Público prestigia abertura do VI Festac

Canções do imaginário popular e ritmos como o carimbo e o forró marcaram o cortejo de abertura do VI Festival de Teatro do Acre (Festac), no último sábado (Val Fernandes)
Canções do imaginário popular e ritmos como o carimbo e o forró marcaram o cortejo de abertura do VI Festival de Teatro do Acre (Festac), no último sábado (Val Fernandes)

Canções do imaginário popular e ritmos como o carimbo e o forró marcaram o cortejo de abertura do VI Festival de Teatro do Acre (Festac), no último sábado (Val Fernandes)

Canções do imaginário popular e ritmos como o carimbo e o forró marcaram o cortejo de abertura do VI Festival de Teatro do Acre (Festac), no último sábado, 14. O trajeto até o Mercado Novo Velho foi animado pela presença de pernas de paus, palhaços e artistas de vários estado do país. Mais de trezentas pessoas prestigiaram a abertura do festival.

O primeiro espetáculo do dia foi o “Comédia Del’ Acre” da Cia Visse e Versa (AC). O tom de farsa popular comemorou em grande estilo a abertura do festival. Poucos grupos se arriscam na aventura de apresentar-se ao ar livre, porque é complicado dominar a contento esse tipo de apresentação. O elenco esteve afinadíssimo e com jogo de cintura, o que é fundamental nesta modalidade, pois o público de teatro de rua não se acanha em interromper o espetáculo para comentar, conversar, interferir.
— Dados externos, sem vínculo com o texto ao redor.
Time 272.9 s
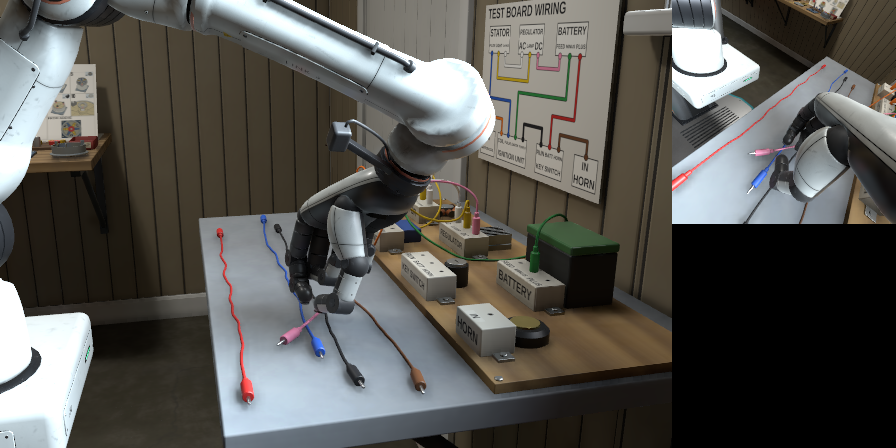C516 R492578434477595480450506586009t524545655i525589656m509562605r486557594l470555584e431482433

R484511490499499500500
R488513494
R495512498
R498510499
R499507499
Em seguida foi a vez de “Tira a Canga do Boi” do Raízes do Porto  (RO), que também encantou o público com sua narrativa  e  personagens típicos de um Bumba-meu-boi: Mateus, Bastião, Capitão, Catirina e outros.
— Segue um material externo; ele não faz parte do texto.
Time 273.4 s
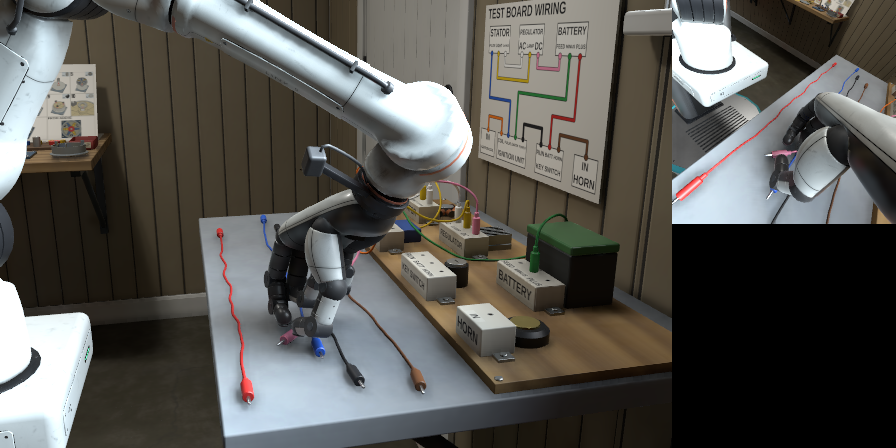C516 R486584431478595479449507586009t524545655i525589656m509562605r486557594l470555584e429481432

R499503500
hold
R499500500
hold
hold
Os irmãos Luana (5) e Riquisson (7) assistiam atentos aos espetáculos. Eles estavam com os pais, o motorista de caminhão Valdeci Lopes, e a esposa Maria Adelaide. “Pra gente que não pode pagar é muito bom ter algo aqui na praça. O dinheiro pra gente passear domingo é pras crianças comerem uma pipoca, algodão doce. Acho maravilhoso o Governo do Estado incentivar isso, é bom porque as crianças aprendem outras coisas que não é na televisão. Estão de parabéns. Todos os espetáculos que forem na praça vou trazer meus filhos”, disse o motorista.

“Ana-me” foi o espetáculo que fechou o primeiro dia de festival. Inspirado no conto Amorde Clarice Lispector, do Teatro de Senhoritas (SP), o espetáculo lotou o Teatro Plácido de Castro, e arrancou elogios do público pela montagem e o elenco composto pelas atrizes Débora Zamarioli, Isis Madi e Sandra Pestana.
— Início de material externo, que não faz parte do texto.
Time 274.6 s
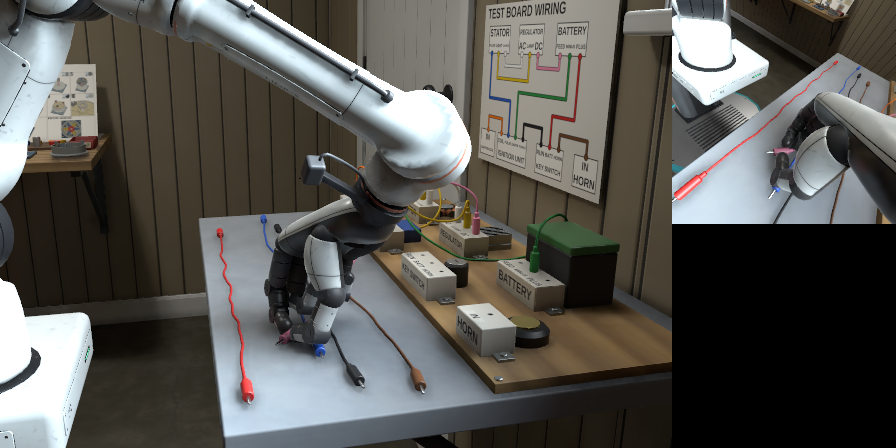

No segundo dia do evento, domingo, foi a vez do público infanto-juvenil prestigiar a programação. Quem subiu ao palco do Teatrão foi o grupo GPT, com uma montagem de Saltimbancos, de Chico Buarque. Com elenco e direção afinada, o espetáculo mais uma vez encantou a platéia.

O trajeto até o Mercado Novo Velho foi animado pela presença de pernas de paus, palhaços e artistas de vários estado do país (Val Fernandes)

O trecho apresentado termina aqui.